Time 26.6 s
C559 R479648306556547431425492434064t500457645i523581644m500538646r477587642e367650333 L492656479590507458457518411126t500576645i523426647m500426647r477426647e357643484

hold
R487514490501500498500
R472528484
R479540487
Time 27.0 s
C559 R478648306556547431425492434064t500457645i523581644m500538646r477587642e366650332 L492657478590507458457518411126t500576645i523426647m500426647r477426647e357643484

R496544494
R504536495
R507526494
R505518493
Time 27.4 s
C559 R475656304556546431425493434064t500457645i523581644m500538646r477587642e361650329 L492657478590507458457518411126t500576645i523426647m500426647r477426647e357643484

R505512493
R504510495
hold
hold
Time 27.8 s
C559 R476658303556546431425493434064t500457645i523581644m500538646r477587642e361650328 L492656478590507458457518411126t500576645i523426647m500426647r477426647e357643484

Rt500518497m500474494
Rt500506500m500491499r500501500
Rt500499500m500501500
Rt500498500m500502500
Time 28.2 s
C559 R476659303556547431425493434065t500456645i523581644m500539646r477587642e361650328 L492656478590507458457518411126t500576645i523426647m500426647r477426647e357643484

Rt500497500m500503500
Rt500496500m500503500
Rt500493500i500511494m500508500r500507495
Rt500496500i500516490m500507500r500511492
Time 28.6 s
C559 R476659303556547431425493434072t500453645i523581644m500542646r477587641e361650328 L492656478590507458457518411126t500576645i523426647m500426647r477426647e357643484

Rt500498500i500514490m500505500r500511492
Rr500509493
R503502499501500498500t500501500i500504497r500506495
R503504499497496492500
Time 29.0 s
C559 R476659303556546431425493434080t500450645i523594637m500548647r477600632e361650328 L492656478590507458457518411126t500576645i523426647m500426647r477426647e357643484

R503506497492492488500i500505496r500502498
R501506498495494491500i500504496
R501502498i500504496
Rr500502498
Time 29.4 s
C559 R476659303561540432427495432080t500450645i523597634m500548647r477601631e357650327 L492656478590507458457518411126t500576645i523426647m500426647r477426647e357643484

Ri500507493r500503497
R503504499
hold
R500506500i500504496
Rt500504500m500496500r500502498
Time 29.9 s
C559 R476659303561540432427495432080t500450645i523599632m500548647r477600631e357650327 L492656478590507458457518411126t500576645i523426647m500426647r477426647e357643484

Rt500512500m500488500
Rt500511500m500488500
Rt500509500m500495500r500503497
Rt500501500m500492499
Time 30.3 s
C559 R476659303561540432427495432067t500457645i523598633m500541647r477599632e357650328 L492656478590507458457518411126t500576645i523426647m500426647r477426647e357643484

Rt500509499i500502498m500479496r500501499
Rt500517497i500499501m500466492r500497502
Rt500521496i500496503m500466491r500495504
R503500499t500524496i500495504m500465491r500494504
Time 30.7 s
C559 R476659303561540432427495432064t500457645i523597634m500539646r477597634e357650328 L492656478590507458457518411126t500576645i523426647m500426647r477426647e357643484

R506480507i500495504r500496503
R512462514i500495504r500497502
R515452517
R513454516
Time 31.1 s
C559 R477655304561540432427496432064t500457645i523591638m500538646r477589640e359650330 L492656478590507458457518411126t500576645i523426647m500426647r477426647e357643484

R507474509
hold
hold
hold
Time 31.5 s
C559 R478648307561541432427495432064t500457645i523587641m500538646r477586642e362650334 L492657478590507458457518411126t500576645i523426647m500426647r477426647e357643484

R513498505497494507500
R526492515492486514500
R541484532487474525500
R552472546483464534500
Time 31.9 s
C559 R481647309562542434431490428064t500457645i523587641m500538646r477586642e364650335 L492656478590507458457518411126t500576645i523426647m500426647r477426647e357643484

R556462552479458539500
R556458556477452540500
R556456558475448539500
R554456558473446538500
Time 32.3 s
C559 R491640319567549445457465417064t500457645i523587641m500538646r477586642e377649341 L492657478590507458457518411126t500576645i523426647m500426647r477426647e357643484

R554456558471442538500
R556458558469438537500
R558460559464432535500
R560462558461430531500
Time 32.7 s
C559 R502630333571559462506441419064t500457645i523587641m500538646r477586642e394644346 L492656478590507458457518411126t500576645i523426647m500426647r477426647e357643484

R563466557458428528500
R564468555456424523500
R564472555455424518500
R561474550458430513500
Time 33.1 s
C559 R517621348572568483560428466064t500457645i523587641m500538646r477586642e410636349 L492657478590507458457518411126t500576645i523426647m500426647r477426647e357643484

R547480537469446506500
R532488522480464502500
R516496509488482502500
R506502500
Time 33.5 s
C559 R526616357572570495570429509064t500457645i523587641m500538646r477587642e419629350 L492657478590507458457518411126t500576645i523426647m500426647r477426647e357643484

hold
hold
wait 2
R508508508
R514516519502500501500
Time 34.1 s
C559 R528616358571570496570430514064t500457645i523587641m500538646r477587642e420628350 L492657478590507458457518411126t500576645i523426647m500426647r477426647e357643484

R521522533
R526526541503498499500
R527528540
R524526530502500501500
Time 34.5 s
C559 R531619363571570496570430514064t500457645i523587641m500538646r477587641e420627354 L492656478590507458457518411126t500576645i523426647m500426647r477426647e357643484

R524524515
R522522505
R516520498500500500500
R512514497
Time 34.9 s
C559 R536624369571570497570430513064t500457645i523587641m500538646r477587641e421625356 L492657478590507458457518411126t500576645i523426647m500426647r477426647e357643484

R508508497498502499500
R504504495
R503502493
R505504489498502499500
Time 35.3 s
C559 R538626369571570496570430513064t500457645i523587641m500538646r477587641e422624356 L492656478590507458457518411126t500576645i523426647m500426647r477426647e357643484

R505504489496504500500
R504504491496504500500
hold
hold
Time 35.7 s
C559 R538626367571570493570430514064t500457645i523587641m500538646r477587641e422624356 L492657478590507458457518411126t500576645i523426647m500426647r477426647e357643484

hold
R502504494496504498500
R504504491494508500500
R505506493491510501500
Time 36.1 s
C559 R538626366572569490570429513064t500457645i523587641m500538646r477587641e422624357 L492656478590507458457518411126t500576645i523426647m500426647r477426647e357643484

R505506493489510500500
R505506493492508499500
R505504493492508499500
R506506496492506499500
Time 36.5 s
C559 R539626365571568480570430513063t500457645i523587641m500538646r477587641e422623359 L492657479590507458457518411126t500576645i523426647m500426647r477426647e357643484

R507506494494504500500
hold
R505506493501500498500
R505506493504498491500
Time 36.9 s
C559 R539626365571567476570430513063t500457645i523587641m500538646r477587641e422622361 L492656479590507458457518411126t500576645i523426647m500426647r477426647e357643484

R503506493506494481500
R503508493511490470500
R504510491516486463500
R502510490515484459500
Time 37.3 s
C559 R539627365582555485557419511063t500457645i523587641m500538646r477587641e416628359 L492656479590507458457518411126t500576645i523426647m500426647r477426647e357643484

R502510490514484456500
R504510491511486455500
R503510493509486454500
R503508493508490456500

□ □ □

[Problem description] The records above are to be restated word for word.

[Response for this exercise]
Time 26.6 s
C559 R479648306556547431425492434064t500457645i523581644m500538646r477587642e367650333 L492656479590507458457518411126t500576645i523426647m500426647r477426647e357643484

hold
R487514490501500498500
R472528484
R479540487
Time 27.0 s
C559 R478648306556547431425492434064t500457645i523581644m500538646r477587642e366650332 L492657478590507458457518411126t500576645i523426647m500426647r477426647e357643484

R496544494
R504536495
R507526494
R505518493
Time 27.4 s
C559 R475656304556546431425493434064t500457645i523581644m500538646r477587642e361650329 L492657478590507458457518411126t500576645i523426647m500426647r477426647e357643484

R505512493
R504510495
hold
hold
Time 27.8 s
C559 R476658303556546431425493434064t500457645i523581644m500538646r477587642e361650328 L492656478590507458457518411126t500576645i523426647m500426647r477426647e357643484

Rt500518497m500474494
Rt500506500m500491499r500501500
Rt500499500m500501500
Rt500498500m500502500
Time 28.2 s
C559 R476659303556547431425493434065t500456645i523581644m500539646r477587642e361650328 L492656478590507458457518411126t500576645i523426647m500426647r477426647e357643484

Rt500497500m500503500
Rt500496500m500503500
Rt500493500i500511494m500508500r500507495
Rt500496500i500516490m500507500r500511492
Time 28.6 s
C559 R476659303556547431425493434072t500453645i523581644m500542646r477587641e361650328 L492656478590507458457518411126t500576645i523426647m500426647r477426647e357643484

Rt500498500i500514490m500505500r500511492
Rr500509493
R503502499501500498500t500501500i500504497r500506495
R503504499497496492500
Time 29.0 s
C559 R476659303556546431425493434080t500450645i523594637m500548647r477600632e361650328 L492656478590507458457518411126t500576645i523426647m500426647r477426647e357643484

R503506497492492488500i500505496r500502498
R501506498495494491500i500504496
R501502498i500504496
Rr500502498
Time 29.4 s
C559 R476659303561540432427495432080t500450645i523597634m500548647r477601631e357650327 L492656478590507458457518411126t500576645i523426647m500426647r477426647e357643484

Ri500507493r500503497
R503504499
hold
R500506500i500504496
Rt500504500m500496500r500502498
Time 29.9 s
C559 R476659303561540432427495432080t500450645i523599632m500548647r477600631e357650327 L492656478590507458457518411126t500576645i523426647m500426647r477426647e357643484

Rt500512500m500488500
Rt500511500m500488500
Rt500509500m500495500r500503497
Rt500501500m500492499
Time 30.3 s
C559 R476659303561540432427495432067t500457645i523598633m500541647r477599632e357650328 L492656478590507458457518411126t500576645i523426647m500426647r477426647e357643484

Rt500509499i500502498m500479496r500501499
Rt500517497i500499501m500466492r500497502
Rt500521496i500496503m500466491r500495504
R503500499t500524496i500495504m500465491r500494504
Time 30.7 s
C559 R476659303561540432427495432064t500457645i523597634m500539646r477597634e357650328 L492656478590507458457518411126t500576645i523426647m500426647r477426647e357643484

R506480507i500495504r500496503
R512462514i500495504r500497502
R515452517
R513454516
Time 31.1 s
C559 R477655304561540432427496432064t500457645i523591638m500538646r477589640e359650330 L492656478590507458457518411126t500576645i523426647m500426647r477426647e357643484

R507474509
hold
hold
hold
Time 31.5 s
C559 R478648307561541432427495432064t500457645i523587641m500538646r477586642e362650334 L492657478590507458457518411126t500576645i523426647m500426647r477426647e357643484

R513498505497494507500
R526492515492486514500
R541484532487474525500
R552472546483464534500
Time 31.9 s
C559 R481647309562542434431490428064t500457645i523587641m500538646r477586642e364650335 L492656478590507458457518411126t500576645i523426647m500426647r477426647e357643484

R556462552479458539500
R556458556477452540500
R556456558475448539500
R554456558473446538500
Time 32.3 s
C559 R491640319567549445457465417064t500457645i523587641m500538646r477586642e377649341 L492657478590507458457518411126t500576645i523426647m500426647r477426647e357643484

R554456558471442538500
R556458558469438537500
R558460559464432535500
R560462558461430531500
Time 32.7 s
C559 R502630333571559462506441419064t500457645i523587641m500538646r477586642e394644346 L492656478590507458457518411126t500576645i523426647m500426647r477426647e357643484

R563466557458428528500
R564468555456424523500
R564472555455424518500
R561474550458430513500
Time 33.1 s
C559 R517621348572568483560428466064t500457645i523587641m500538646r477586642e410636349 L492657478590507458457518411126t500576645i523426647m500426647r477426647e357643484

R547480537469446506500
R532488522480464502500
R516496509488482502500
R506502500
Time 33.5 s
C559 R526616357572570495570429509064t500457645i523587641m500538646r477587642e419629350 L492657478590507458457518411126t500576645i523426647m500426647r477426647e357643484

hold
hold
wait 2
R508508508
R514516519502500501500
Time 34.1 s
C559 R528616358571570496570430514064t500457645i523587641m500538646r477587642e420628350 L492657478590507458457518411126t500576645i523426647m500426647r477426647e357643484

R521522533
R526526541503498499500
R527528540
R524526530502500501500
Time 34.5 s
C559 R531619363571570496570430514064t500457645i523587641m500538646r477587641e420627354 L492656478590507458457518411126t500576645i523426647m500426647r477426647e357643484

R524524515
R522522505
R516520498500500500500
R512514497
Time 34.9 s
C559 R536624369571570497570430513064t500457645i523587641m500538646r477587641e421625356 L492657478590507458457518411126t500576645i523426647m500426647r477426647e357643484

R508508497498502499500
R504504495
R503502493
R505504489498502499500
Time 35.3 s
C559 R538626369571570496570430513064t500457645i523587641m500538646r477587641e422624356 L492656478590507458457518411126t500576645i523426647m500426647r477426647e357643484

R505504489496504500500
R504504491496504500500
hold
hold
Time 35.7 s
C559 R538626367571570493570430514064t500457645i523587641m500538646r477587641e422624356 L492657478590507458457518411126t500576645i523426647m500426647r477426647e357643484

hold
R502504494496504498500
R504504491494508500500
R505506493491510501500
Time 36.1 s
C559 R538626366572569490570429513064t500457645i523587641m500538646r477587641e422624357 L492656478590507458457518411126t500576645i523426647m500426647r477426647e357643484

R505506493489510500500
R505506493492508499500
R505504493492508499500
R506506496492506499500
Time 36.5 s
C559 R539626365571568480570430513063t500457645i523587641m500538646r477587641e422623359 L492657479590507458457518411126t500576645i523426647m500426647r477426647e357643484

R507506494494504500500
hold
R505506493501500498500
R505506493504498491500
Time 36.9 s
C559 R539626365571567476570430513063t500457645i523587641m500538646r477587641e422622361 L492656479590507458457518411126t500576645i523426647m500426647r477426647e357643484

R503506493506494481500
R503508493511490470500
R504510491516486463500
R502510490515484459500
Time 37.3 s
C559 R539627365582555485557419511063t500457645i523587641m500538646r477587641e416628359 L492656479590507458457518411126t500576645i523426647m500426647r477426647e357643484

R502510490514484456500
R504510491511486455500
R503510493509486454500
R503508493508490456500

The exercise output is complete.